Probing the contested origins of SARS-CoV-2 is grounded in two hypotheses: that the pandemic virus entered the human population after escaping from a laboratory or that it jumped from its natural host to our species from infected animals. Since Charles Darwin’s publication of “On the Origins of Species by Means of Natural Selection” in 1859, there have been countless debates over two logically independent processes — common descent and natural selection. Only one figure in his publication (the Diagram of Divergence of Taxa) is frequently interpreted as illustrative of representing a broad conceptual model of Darwin’s theory as it illustrates the causal efficacy of natural selection in producing well-defined varieties and ultimately species.

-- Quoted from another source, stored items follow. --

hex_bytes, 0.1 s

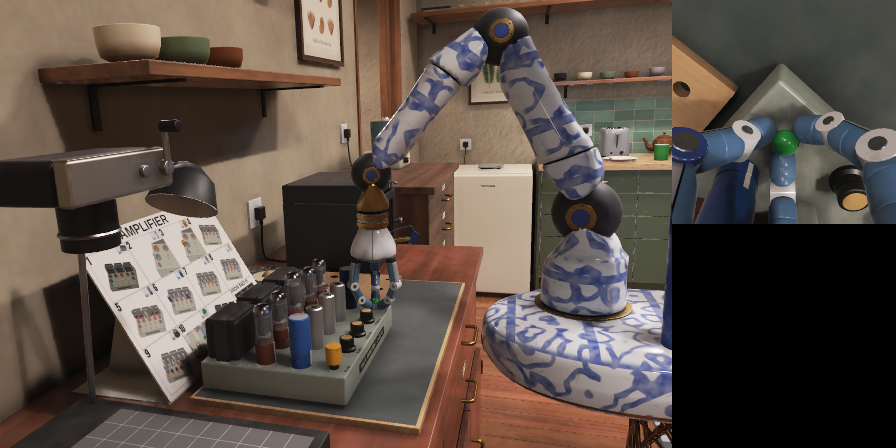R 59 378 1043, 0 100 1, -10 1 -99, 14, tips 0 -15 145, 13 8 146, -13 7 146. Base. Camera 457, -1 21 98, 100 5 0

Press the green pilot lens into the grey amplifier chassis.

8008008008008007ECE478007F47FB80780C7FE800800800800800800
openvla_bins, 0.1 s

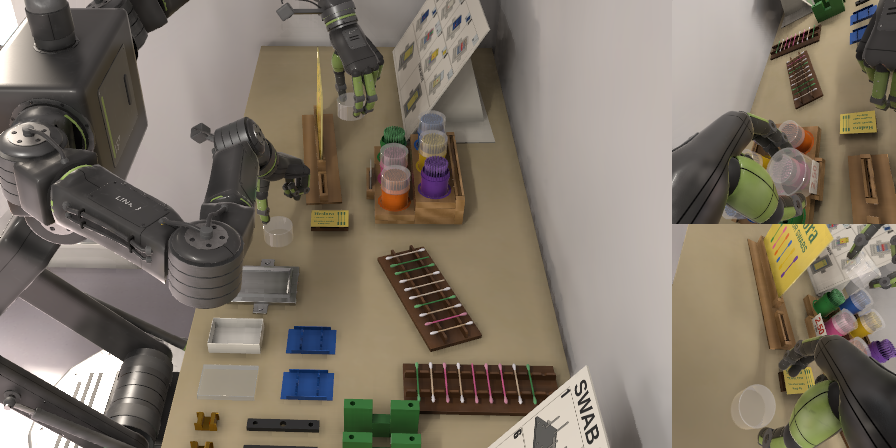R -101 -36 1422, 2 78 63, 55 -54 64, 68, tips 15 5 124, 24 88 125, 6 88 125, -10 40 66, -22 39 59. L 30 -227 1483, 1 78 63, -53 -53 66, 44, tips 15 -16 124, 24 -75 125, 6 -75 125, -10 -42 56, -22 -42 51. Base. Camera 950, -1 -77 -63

Darwin’s Taxa Tree Diagram encompasses the idea that natural selection explains common descent and the origin of organic diversity. His initial Tree of Life sketch, which appears in his Notebook B, in 1837, illustrates his theoretical insight on how a genus of related species might originate by divergence from a starting point. On December 31, 2019, four cases of pneumonia of unknown etiology in Wuhan, were reported to the Chinese office of the WHO. On January 12, 2020, Chinese scientists disseminated the genetic sequence of the etiological agent; a virus that would be labeled as SARS-CoV-2 which came to be known as COVID-19.

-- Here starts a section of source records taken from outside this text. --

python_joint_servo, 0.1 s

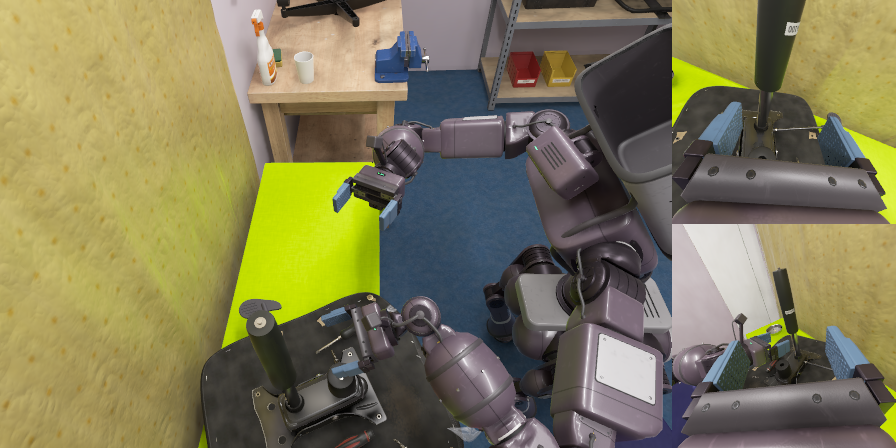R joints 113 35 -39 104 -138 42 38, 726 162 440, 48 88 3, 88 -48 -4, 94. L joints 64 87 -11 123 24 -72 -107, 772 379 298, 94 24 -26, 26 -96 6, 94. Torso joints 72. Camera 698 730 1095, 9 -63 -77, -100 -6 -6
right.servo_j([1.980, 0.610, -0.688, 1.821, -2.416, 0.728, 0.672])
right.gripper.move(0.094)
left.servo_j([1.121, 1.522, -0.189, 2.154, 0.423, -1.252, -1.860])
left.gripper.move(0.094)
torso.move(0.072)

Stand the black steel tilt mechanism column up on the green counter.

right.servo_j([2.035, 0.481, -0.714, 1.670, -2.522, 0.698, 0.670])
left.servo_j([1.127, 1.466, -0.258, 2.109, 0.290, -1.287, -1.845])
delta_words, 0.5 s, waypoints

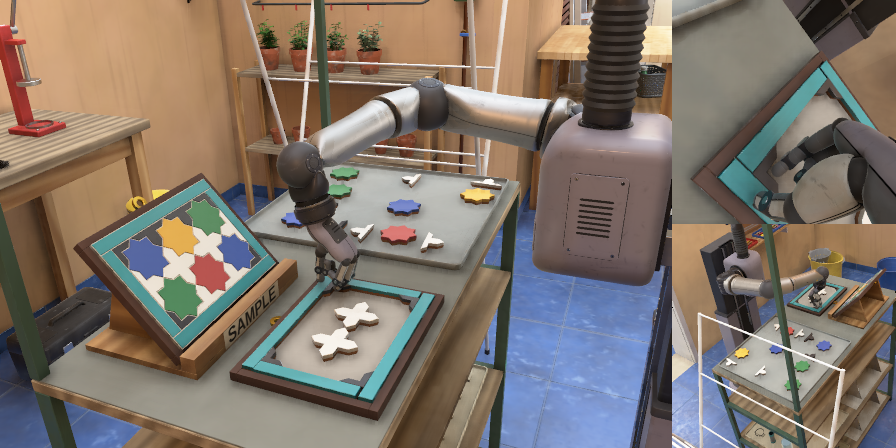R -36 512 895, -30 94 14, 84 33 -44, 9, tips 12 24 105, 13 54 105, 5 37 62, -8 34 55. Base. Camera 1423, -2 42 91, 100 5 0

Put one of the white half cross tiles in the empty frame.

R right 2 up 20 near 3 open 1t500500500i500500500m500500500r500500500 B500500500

On February 26, 2020, Brazil’s first case of COVID-19 was confirmed in a 61-year-old male who recently visited in the Lombardy region of Italy. Twenty-four hours later, the genome of the SARS-CoV-2 virus from that patient was sequenced. By that time, the agent displayed a unique sequence of bases that differed from other species and was genetically different enough from SARS-CoV-1 (genetic similarity of approximately 79%) and MERS-CoV (50%), to be considered novel.
But twelve months ago, more than 200 data entries from the genetic sequencing of early cases of SARS-CoV-2 vanished from the Sequence Read Archive (SRA) – a digital scientific database. The SRA is an international public archival resource for next-generation sequence data set up under the guidance of the International Nucleotide Sequence Database Collaboration (INSDC). This repository for raw sequencing data is maintained by the National Center for Biotechnology Information (NCBI) and is part of the US National Institutes of Health (NIH).
The mysterious disappearances neither buttress nor diminish the hypothesis that the pathogen seeped out of a Wuhan laboratory. But it raises suspicions. Dr. Jesse Bloom, a computational biologist at the Fred Hutchinson Cancer Research Center, was reviewing genetic data published by COVID-19 research teams when he stumbled upon a March 2020 study with a spreadsheet cataloguing 241 genetic sequences collected by Wuhan University scientists.
The spreadsheet indicated that the scientists had uploaded the sequences to the SRA. But his search of the SRA for the raw files returned with– “no item found.” Confounded, he returned to the spreadsheet which pointed out that the 241 sequences were collected by a scientist named Ming Wang at Renmin Hospital in Wuhan. Dr. Bloom continued to review the literature and uncovered another study where the sequences were tagged to a paper in which Ming Wang and others used nanopore-sequencing technology to detect SARS-CoV-2 genetic material in samples taken from humans. That study was published in the journal “Small” on 24th June 2020, (Vol. 16, Issue 32) having been posted on “bioRxiv” on March 6th, 2020.
In that study, scientists examined 45 samples from nasal swabs from outpatients searching for a portion of SARS-CoV-2’s genetic material. The scientists did not publish the actual sequences sifted out from the samples. They only published an elaborate table on mutations. Dr. Bloom suspected that the 45 samples were the source of the 241 deleted sequences — so he continued his search.
He found the deleted files in the unending “cloud”. He then swapped in the code for a missing sequence from Wuhan. Eureka! Using this approach, Dr. Bloom excavated 13 sequences from Google Cloud. He then combined his 13 sequences with the data during the early stages of the pandemic to map the Darwinian Tree of Life for SARS-CoV-2. He posits that it is plausible that the Wuhan market episode was one of the first super-spreading events and that by then SARS-CoV-2 may have developed extensive diversity — even in Wuhan.
Tracing all the steps by which SARS-CoV-2 could have evolved from a bat virus is hindered by the paucity of samples from the Huanan Fish Market especially since the Huanan market viruses actually had three extra mutations that are missing from SARS-CoV-2 samples collected weeks later. This suggests that those later viruses resemble coronaviruses found in bats and this supports the hypothesis that there was some early lineage of the virus that did not appear in the seafood market.
Dr. Bloom found that the redacted sequences he found in Google Cloud also lack those extra mutations. Thus, the Wuhan market virus varieties may not be representative of the full diversity of coronaviruses already loose by December 2019. These deleted sequences do not shed light on the origins of COVID-19. But the excavation of partial SARS-CoV-2 genome sequences at the beginnings of the pandemic’s apparent epicenter in Wuhan, which were once in the SRA and later removed, is unnerving.